Sounds like the IRS refund check is allocated huh?? I'm not in a rush, things will get done, slowly. Now that I know the lease can renew annually I'm more apt to fix things to my liking. (the landlord wont fix a thing)
I'm tracking spending/saving in another thread. SHould be intersting if i can keep up.
Ugh. New battery and a rebuilt cord for the block heater today took a chunk of my allocated food budget, but it's ok. My husband took the van with him to work, so I am car-less for a couple weeks, but it will be ok. I live in a great community and can grab a ride if I need anything.
We are looking hard at taking on a HUGE financial obligation this year, so while things are looking up financially, it will all be allocated to the expense.
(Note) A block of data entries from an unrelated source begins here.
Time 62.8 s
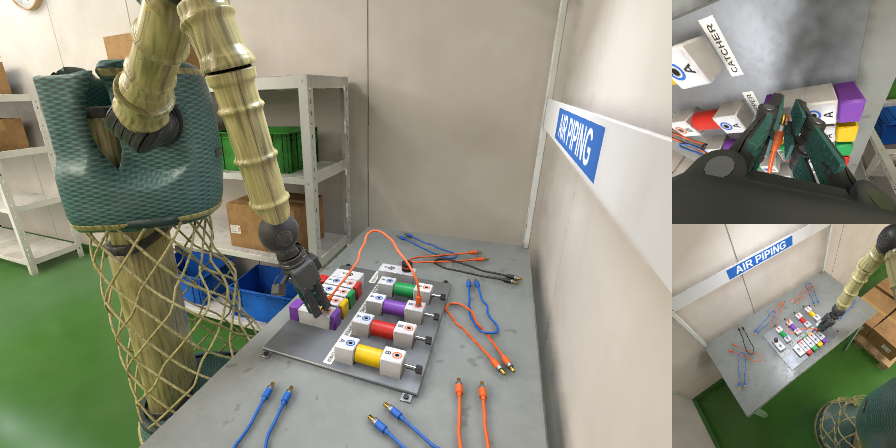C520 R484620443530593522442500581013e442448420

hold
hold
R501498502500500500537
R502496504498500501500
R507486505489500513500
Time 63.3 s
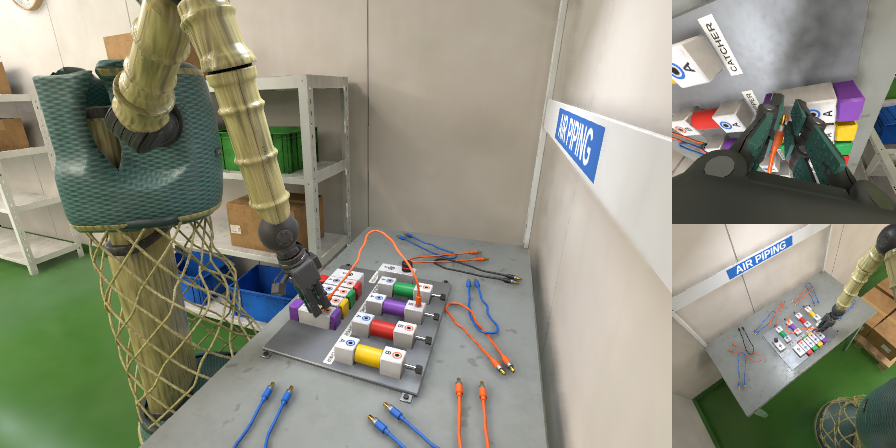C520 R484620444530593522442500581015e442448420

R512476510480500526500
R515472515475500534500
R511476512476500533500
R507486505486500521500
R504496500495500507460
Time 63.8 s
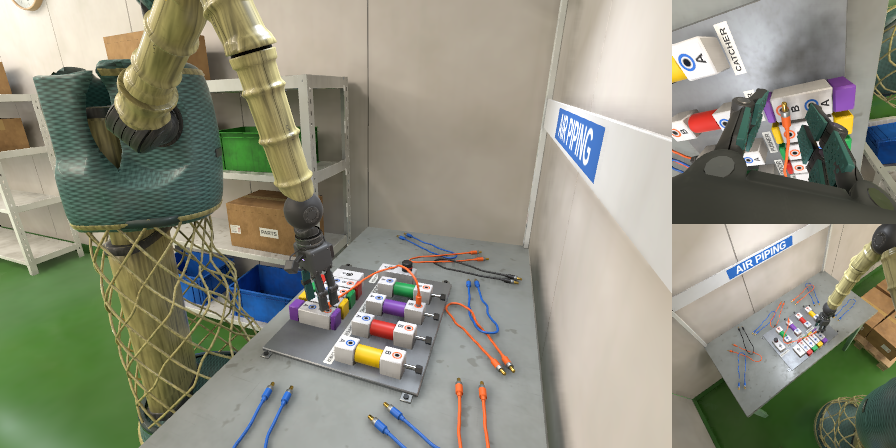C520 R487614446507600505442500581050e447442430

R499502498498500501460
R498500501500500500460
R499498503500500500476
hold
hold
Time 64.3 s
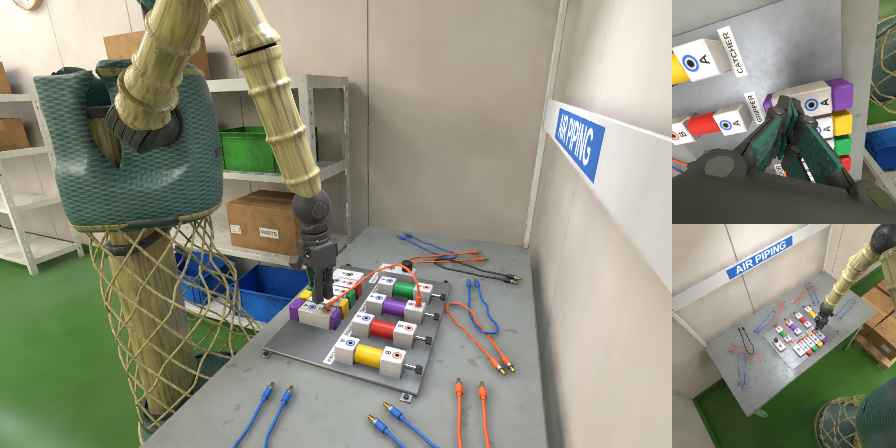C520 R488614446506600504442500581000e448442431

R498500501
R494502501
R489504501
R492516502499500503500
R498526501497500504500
However, it would mean being mortgage free in about a year, and having a nice efficient house not always waiting for the next repair (or challenge to heat. There is an inch of ice on the inside of over half my windows here.) It means a huge chunk of money coming to us in the next couple months is gone as soon as we get it, but I feel like the end payoff would be worth it. We'll just have to live on a super tight budget for one more year. Oddly though, on paper our income will look fabulous. -_-
Hello. I am new to this group.
Mama of 3 boys. Married to a wonderful man for 6 years. DH was in a semi accident where is was thrown thru the windshield and is now fighting to get SSI. I am the only one working but I have injured my foot so now I am out of work for 3 weeks. We get SNAP so that helps immensely. Everything else runs tight. I get just enough hours to cover rent and the utilities. Things have been stressful lately but hopefully 2014 will be better.